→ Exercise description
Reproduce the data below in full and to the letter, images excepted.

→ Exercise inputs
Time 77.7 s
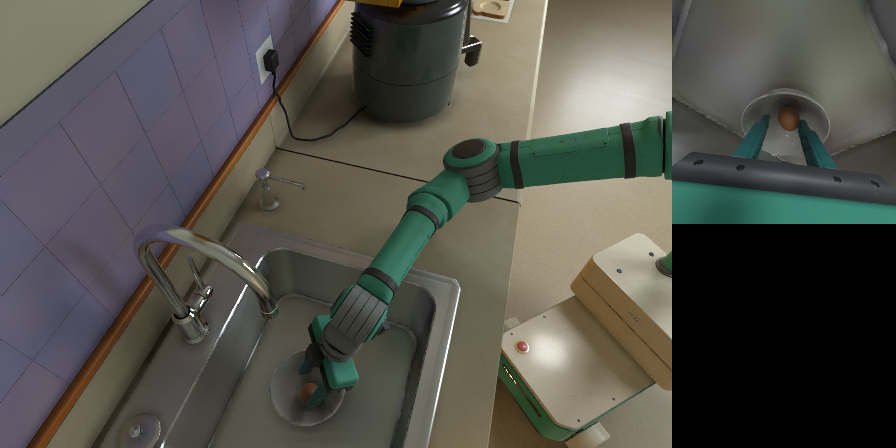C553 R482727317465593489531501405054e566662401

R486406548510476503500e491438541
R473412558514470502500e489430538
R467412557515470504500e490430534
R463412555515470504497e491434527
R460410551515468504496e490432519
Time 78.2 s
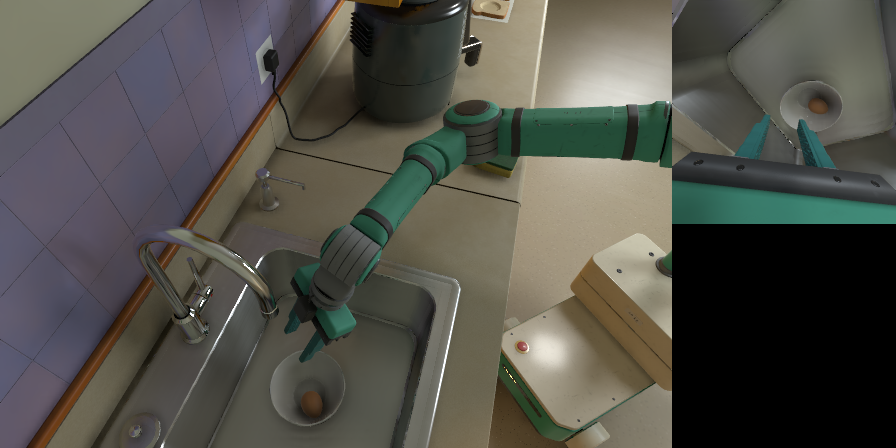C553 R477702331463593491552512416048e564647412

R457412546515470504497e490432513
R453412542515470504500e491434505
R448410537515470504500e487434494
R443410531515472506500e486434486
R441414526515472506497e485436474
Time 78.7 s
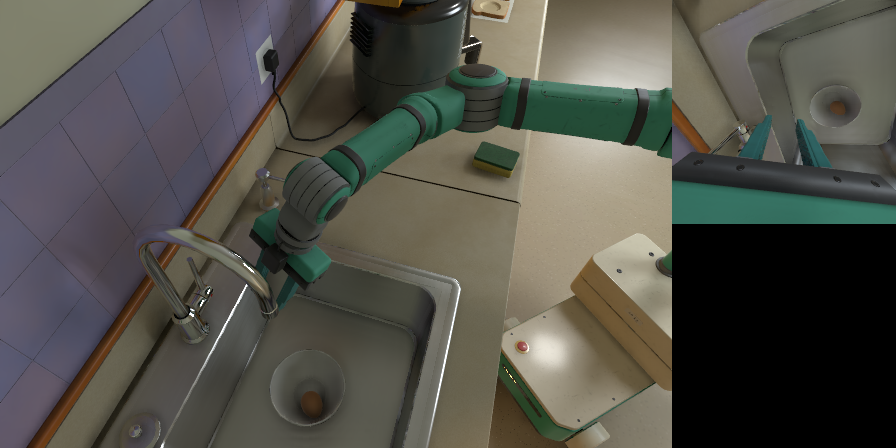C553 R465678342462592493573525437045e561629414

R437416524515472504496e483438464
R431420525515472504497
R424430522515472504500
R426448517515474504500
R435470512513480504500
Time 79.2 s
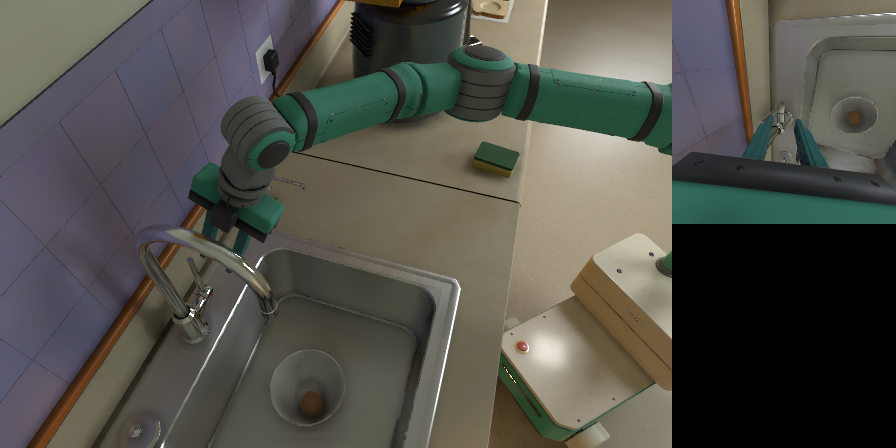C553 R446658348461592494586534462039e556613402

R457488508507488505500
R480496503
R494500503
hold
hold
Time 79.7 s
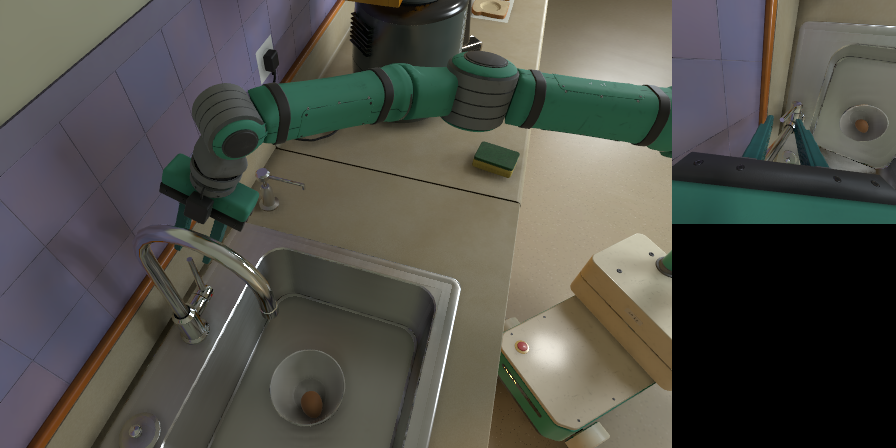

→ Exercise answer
Time 77.7 s
C553 R482727317465593489531501405054e566662401

R486406548510476503500e491438541
R473412558514470502500e489430538
R467412557515470504500e490430534
R463412555515470504497e491434527
R460410551515468504496e490432519
Time 78.2 s
C553 R477702331463593491552512416048e564647412

R457412546515470504497e490432513
R453412542515470504500e491434505
R448410537515470504500e487434494
R443410531515472506500e486434486
R441414526515472506497e485436474
Time 78.7 s
C553 R465678342462592493573525437045e561629414

R437416524515472504496e483438464
R431420525515472504497
R424430522515472504500
R426448517515474504500
R435470512513480504500
Time 79.2 s
C553 R446658348461592494586534462039e556613402

R457488508507488505500
R480496503
R494500503
hold
hold
Time 79.7 s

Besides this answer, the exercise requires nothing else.